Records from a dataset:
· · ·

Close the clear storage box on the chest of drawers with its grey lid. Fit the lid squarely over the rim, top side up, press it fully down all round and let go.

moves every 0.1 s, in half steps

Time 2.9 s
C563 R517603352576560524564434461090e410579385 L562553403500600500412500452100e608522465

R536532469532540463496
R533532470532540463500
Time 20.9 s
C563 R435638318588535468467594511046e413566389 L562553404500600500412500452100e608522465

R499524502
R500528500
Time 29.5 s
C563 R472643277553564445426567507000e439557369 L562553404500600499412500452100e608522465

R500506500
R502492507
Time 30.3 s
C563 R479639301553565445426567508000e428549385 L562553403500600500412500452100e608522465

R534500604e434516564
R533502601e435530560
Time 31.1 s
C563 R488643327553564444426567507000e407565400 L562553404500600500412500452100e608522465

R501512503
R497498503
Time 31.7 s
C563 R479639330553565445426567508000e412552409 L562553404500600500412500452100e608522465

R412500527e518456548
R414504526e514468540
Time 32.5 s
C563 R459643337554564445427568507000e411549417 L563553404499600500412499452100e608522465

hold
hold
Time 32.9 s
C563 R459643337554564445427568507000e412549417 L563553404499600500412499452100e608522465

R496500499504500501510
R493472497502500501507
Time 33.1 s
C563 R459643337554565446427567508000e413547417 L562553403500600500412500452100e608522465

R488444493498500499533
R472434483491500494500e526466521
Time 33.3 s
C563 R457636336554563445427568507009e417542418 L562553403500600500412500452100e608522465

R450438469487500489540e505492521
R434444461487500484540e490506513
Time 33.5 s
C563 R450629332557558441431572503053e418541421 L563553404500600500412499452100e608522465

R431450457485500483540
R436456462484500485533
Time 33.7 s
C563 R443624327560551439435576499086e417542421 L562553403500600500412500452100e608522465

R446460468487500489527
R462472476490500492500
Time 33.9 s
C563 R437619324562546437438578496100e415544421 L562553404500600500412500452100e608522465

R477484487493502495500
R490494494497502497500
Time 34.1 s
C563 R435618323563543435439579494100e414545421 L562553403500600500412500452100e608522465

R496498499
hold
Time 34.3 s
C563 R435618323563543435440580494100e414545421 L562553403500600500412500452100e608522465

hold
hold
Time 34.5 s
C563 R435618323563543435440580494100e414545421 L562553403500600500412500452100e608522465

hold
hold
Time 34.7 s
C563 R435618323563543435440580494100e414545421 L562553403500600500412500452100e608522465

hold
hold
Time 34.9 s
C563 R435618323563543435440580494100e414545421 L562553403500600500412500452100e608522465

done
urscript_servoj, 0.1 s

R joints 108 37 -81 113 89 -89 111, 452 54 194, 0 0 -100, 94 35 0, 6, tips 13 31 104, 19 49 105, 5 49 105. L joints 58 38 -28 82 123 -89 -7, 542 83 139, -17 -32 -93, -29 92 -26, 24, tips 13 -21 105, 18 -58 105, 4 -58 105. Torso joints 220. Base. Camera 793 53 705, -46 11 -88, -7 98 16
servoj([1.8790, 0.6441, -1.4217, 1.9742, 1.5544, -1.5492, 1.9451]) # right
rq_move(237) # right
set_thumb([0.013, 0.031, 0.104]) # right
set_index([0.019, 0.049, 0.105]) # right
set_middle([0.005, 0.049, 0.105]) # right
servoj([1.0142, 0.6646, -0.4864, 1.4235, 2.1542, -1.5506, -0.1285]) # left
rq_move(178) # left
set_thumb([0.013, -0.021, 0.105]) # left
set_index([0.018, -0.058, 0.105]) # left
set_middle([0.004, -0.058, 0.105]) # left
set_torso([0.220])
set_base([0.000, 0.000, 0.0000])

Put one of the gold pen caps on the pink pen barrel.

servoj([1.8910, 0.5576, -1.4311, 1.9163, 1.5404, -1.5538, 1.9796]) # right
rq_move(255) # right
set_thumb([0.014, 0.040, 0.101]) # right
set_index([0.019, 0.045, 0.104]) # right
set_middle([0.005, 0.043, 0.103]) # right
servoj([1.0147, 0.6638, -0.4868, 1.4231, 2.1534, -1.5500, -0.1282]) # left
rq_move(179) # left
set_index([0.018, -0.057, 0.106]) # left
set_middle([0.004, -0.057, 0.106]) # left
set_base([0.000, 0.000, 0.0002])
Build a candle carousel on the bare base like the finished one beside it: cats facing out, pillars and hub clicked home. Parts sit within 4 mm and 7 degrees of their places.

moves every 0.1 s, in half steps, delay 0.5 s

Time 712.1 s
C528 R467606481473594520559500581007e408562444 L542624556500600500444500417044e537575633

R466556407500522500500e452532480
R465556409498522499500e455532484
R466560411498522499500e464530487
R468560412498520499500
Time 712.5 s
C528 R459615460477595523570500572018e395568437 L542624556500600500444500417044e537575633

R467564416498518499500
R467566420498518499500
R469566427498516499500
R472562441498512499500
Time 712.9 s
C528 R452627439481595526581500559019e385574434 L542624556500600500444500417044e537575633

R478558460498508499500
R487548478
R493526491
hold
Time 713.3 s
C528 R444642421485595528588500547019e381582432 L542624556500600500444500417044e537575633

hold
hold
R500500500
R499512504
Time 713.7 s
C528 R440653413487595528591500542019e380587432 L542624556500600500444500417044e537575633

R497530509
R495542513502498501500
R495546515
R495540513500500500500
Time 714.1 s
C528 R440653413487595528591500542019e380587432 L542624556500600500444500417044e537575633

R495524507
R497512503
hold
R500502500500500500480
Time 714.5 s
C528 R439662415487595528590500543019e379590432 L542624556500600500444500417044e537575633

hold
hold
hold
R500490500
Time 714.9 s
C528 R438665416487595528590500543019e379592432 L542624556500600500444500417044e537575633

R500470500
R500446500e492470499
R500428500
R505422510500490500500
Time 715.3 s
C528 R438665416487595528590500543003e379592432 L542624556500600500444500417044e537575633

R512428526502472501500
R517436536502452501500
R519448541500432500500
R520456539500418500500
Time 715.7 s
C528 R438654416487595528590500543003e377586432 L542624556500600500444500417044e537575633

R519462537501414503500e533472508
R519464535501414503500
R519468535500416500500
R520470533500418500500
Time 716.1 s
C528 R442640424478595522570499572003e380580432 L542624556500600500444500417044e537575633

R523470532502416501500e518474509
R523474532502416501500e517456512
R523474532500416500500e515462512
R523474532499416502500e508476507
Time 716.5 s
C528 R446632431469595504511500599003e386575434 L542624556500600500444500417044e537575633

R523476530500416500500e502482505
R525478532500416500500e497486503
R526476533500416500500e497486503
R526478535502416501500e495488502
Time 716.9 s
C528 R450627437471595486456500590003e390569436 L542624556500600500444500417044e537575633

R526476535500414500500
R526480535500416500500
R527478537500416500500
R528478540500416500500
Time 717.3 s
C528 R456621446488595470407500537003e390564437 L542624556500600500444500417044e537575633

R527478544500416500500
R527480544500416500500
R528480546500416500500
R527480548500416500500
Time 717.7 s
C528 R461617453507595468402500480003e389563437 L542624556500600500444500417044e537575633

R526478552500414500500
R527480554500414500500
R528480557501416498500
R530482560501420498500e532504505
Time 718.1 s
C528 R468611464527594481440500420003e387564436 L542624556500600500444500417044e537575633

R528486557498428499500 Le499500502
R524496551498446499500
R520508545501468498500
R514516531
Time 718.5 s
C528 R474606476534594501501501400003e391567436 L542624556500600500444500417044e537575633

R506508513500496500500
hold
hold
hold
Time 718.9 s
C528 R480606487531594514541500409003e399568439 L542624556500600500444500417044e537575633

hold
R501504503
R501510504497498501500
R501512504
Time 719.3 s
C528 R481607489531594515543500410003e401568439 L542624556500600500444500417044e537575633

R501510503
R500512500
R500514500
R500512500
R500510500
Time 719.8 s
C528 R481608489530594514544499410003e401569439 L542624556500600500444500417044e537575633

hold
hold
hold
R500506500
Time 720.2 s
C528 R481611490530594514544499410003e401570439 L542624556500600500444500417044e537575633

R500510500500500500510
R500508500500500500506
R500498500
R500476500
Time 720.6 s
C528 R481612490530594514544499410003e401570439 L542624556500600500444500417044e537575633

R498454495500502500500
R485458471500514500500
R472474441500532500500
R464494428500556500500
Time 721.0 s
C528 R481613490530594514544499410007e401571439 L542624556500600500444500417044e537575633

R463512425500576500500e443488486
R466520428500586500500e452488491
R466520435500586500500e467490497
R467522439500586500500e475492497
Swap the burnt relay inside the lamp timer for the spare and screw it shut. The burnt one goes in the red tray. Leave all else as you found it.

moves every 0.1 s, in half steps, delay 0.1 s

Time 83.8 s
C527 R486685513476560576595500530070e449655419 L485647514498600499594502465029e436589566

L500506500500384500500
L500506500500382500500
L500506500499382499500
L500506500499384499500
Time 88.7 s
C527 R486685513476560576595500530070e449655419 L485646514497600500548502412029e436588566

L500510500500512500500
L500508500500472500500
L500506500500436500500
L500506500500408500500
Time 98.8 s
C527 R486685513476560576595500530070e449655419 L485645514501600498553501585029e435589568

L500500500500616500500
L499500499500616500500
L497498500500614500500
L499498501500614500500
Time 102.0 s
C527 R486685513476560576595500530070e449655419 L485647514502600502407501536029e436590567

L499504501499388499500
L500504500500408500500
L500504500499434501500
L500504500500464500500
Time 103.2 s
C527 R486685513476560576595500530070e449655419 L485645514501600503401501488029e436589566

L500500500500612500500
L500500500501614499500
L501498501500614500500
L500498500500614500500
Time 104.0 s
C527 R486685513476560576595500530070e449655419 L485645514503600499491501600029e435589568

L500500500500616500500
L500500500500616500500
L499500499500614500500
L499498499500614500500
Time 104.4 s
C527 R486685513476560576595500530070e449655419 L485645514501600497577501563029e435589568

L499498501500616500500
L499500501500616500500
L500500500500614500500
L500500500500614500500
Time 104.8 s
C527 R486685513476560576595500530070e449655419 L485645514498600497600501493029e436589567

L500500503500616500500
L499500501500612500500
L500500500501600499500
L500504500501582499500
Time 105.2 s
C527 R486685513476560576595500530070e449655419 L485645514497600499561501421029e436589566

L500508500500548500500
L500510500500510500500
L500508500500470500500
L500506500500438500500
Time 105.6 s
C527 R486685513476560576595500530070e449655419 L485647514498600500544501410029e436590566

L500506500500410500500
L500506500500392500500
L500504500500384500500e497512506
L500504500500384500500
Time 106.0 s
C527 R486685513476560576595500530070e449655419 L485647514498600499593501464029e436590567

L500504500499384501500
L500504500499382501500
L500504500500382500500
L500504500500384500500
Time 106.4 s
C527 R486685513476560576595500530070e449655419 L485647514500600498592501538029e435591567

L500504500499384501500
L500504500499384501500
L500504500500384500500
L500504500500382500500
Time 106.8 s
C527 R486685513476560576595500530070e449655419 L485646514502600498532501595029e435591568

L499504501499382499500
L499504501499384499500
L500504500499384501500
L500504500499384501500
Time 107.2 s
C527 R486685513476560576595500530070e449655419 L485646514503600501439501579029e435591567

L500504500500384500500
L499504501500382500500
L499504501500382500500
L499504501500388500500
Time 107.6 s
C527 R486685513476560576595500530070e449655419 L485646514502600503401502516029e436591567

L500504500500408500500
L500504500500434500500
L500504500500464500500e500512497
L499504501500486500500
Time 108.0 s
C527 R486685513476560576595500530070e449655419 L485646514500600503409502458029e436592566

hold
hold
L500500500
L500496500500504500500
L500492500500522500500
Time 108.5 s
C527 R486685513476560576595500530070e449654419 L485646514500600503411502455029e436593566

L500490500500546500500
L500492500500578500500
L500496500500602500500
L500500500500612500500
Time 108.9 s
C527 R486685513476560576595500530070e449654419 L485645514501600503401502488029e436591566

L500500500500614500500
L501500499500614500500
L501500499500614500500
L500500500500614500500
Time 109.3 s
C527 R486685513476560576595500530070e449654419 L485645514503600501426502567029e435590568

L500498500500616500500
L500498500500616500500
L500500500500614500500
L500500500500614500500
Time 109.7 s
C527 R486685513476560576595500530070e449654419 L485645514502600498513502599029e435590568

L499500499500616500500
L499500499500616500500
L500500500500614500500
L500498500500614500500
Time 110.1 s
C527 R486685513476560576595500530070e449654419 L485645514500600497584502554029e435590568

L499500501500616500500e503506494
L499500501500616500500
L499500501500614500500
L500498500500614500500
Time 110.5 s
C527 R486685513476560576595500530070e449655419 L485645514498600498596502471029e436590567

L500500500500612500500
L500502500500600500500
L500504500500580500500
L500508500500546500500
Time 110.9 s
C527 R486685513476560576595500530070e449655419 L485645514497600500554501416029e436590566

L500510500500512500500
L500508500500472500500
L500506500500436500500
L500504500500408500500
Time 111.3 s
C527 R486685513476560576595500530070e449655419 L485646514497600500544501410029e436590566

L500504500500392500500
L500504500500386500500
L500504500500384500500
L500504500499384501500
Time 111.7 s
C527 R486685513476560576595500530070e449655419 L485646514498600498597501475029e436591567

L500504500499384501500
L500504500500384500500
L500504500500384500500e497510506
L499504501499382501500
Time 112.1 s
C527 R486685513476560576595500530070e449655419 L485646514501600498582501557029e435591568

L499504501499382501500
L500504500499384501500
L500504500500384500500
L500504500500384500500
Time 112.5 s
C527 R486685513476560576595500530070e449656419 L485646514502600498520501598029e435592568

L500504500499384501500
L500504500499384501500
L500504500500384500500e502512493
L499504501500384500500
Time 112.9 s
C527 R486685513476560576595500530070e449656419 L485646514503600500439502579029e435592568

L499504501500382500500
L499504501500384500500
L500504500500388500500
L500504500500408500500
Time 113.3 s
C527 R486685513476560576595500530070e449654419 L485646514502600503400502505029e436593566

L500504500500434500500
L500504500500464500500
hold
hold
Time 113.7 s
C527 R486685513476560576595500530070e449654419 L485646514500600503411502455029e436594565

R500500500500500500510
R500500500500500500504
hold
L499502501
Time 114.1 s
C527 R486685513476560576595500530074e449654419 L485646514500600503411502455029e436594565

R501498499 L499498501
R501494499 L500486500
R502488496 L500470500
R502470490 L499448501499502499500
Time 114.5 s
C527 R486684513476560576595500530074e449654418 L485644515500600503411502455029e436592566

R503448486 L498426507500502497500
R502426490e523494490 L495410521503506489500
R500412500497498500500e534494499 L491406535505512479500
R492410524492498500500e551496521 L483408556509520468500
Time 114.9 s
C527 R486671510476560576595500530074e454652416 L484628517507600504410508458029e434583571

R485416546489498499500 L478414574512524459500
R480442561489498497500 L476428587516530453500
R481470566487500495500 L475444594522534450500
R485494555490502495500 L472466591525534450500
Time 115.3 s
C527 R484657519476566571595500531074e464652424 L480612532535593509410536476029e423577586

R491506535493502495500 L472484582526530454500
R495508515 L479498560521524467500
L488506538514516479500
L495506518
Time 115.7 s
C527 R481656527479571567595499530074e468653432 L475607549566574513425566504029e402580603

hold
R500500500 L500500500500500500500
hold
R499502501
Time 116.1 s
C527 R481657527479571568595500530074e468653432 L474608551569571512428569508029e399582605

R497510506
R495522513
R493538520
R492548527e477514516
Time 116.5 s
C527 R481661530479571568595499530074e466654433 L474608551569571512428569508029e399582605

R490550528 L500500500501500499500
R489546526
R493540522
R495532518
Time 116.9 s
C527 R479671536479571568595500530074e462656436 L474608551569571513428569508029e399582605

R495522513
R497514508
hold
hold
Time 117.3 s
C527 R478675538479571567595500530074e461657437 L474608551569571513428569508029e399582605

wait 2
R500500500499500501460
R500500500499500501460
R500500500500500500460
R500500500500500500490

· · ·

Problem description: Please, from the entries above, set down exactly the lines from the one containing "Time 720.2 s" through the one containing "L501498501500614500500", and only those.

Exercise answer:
Time 720.2 s
C528 R481611490530594514544499410003e401570439 L542624556500600500444500417044e537575633

R500510500500500500510
R500508500500500500506
R500498500
R500476500
Time 720.6 s
C528 R481612490530594514544499410003e401570439 L542624556500600500444500417044e537575633

R498454495500502500500
R485458471500514500500
R472474441500532500500
R464494428500556500500
Time 721.0 s
C528 R481613490530594514544499410007e401571439 L542624556500600500444500417044e537575633

R463512425500576500500e443488486
R466520428500586500500e452488491
R466520435500586500500e467490497
R467522439500586500500e475492497
Swap the burnt relay inside the lamp timer for the spare and screw it shut. The burnt one goes in the red tray. Leave all else as you found it.

moves every 0.1 s, in half steps, delay 0.1 s

Time 83.8 s
C527 R486685513476560576595500530070e449655419 L485647514498600499594502465029e436589566

L500506500500384500500
L500506500500382500500
L500506500499382499500
L500506500499384499500
Time 88.7 s
C527 R486685513476560576595500530070e449655419 L485646514497600500548502412029e436588566

L500510500500512500500
L500508500500472500500
L500506500500436500500
L500506500500408500500
Time 98.8 s
C527 R486685513476560576595500530070e449655419 L485645514501600498553501585029e435589568

L500500500500616500500
L499500499500616500500
L497498500500614500500
L499498501500614500500
Time 102.0 s
C527 R486685513476560576595500530070e449655419 L485647514502600502407501536029e436590567

L499504501499388499500
L500504500500408500500
L500504500499434501500
L500504500500464500500
Time 103.2 s
C527 R486685513476560576595500530070e449655419 L485645514501600503401501488029e436589566

L500500500500612500500
L500500500501614499500
L501498501500614500500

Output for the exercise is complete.